I disagree with her about a NYE wedding.  I think it would be so fun to celebrate NYE with a close friend getting married!  And for people who value New Year’s more than your wedding, well, maybe you don’t want them there!

Post # 10
Member
7405 posts
Busy Beekeeper

she sounds so bitter. Sorry you’re going thru this. Just limit your details with her in the future, she doesn’t sound likes capable of being happy for anyone else.

Post # 12
Member
646 posts
Busy bee
  • Wedding: October 2011

Any friend worth her salt will not be mad if she’s not invited to be a bridesmaid. Hurt a little perhaps, maybe disappointed, but she should be excited to help in any way she can.

ESPECIALLY if you have a small wedding party. Don’t pick her, she sounds like a giant pain. You don’t need Bridesmaid or Best Man stress in your wedding. Pick your friends who sooth you, not aggravate!

Post # 13
Member
3482 posts
Sugar bee
  • Wedding: February 2011

Ugh. I loathe people who “rate” their friends based on stupid things like this. Does she seriously think all her friends have to ask her to be in their wedding party for them to be true friends? I’ve never been a bridesmaid. Darn, guess all my so-called friends who are married really hate me.

I don’t know why someone would get up in arms about a NYE wedding either. It’s not like getting married on Christmas Day when most people would likely rather spend it at home with their families. NYE is by nature a party evening, and if you spend it at a wedding, you get twice the celebration in one awesome event! So unless your charmer friend is needed to report on TV as the ball drops, you’re not taking anything away from her.

Post # 14
Member
614 posts
Busy bee
  • Wedding: January 2010

All I can say is DO NOT ask her to be a bridesmaid. Otherwise you’ll be writing another post in a while saying “how can i un-ask this ‘friend’ as a bridesmaid?” been there, done that. Your “friend” sounds familiar. Perhaps she’s envious of what you have. She may not get that being in a wedding party is not about a ranking or a title, it’s about being a supportive and true friend. I would not put any weight on her opinion. If you have your wedding another day, she’ll have issues with that too. Do what you want without worrying about her. I wouldn’t even tell her about anything you are planning.

 

But this is coming from me. I had to un ask a lifelong friend as a Bridesmaid or Best Man due to a lot of drama(refused to pick and purchase a dress after months of knowing the deadline).

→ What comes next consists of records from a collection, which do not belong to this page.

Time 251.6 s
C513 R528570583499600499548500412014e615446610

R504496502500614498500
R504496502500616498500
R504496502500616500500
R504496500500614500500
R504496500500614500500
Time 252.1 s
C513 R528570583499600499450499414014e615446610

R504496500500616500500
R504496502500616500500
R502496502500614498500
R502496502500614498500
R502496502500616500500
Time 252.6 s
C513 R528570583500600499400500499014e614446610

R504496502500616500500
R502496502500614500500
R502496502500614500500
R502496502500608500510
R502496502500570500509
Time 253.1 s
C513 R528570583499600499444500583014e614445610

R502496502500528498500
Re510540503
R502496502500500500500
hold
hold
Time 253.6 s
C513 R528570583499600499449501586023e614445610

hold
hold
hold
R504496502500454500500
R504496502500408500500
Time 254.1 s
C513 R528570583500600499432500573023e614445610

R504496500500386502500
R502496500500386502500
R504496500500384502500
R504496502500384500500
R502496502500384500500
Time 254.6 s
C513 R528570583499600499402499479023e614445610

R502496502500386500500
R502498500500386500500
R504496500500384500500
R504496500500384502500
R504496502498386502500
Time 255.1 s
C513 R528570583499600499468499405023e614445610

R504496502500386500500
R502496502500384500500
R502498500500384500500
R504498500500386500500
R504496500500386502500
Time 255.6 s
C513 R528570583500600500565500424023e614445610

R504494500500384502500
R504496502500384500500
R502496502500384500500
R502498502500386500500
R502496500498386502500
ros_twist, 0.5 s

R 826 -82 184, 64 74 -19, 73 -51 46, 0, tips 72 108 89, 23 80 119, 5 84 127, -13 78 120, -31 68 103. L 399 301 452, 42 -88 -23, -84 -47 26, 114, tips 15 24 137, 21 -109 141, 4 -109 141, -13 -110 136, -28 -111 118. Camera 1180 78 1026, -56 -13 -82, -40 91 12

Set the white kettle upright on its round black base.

After she did the same things to another friend when she was supposed to be MOH(she didnt have any kind of Bridesmaid or Best Man dress 4 days before the wedding) I called her out on her issues.  Then found out she actually hates my guts and hasn’t been my friend for a long time but she had expected to be my Maid/Matron of Honor. I wish I could take back all the tears I cried debating about whether or not to un ask her to be a Bridesmaid or Best Man because it wasn’t worth it.

 

But that’s my story. 🙂 a new year’s wedding will be fun!

Post # 15
Member
744 posts
Busy bee
  • Wedding: July 2012

Wow, that lady sounds like a giant pain! Who is she to decide on the day of your wedding?! If it works for you and your Fiance, that’s pretty much all you need! If she wants to come, great. If she has beeter things to do on NYE, forget about her and enjoy your new beginnings!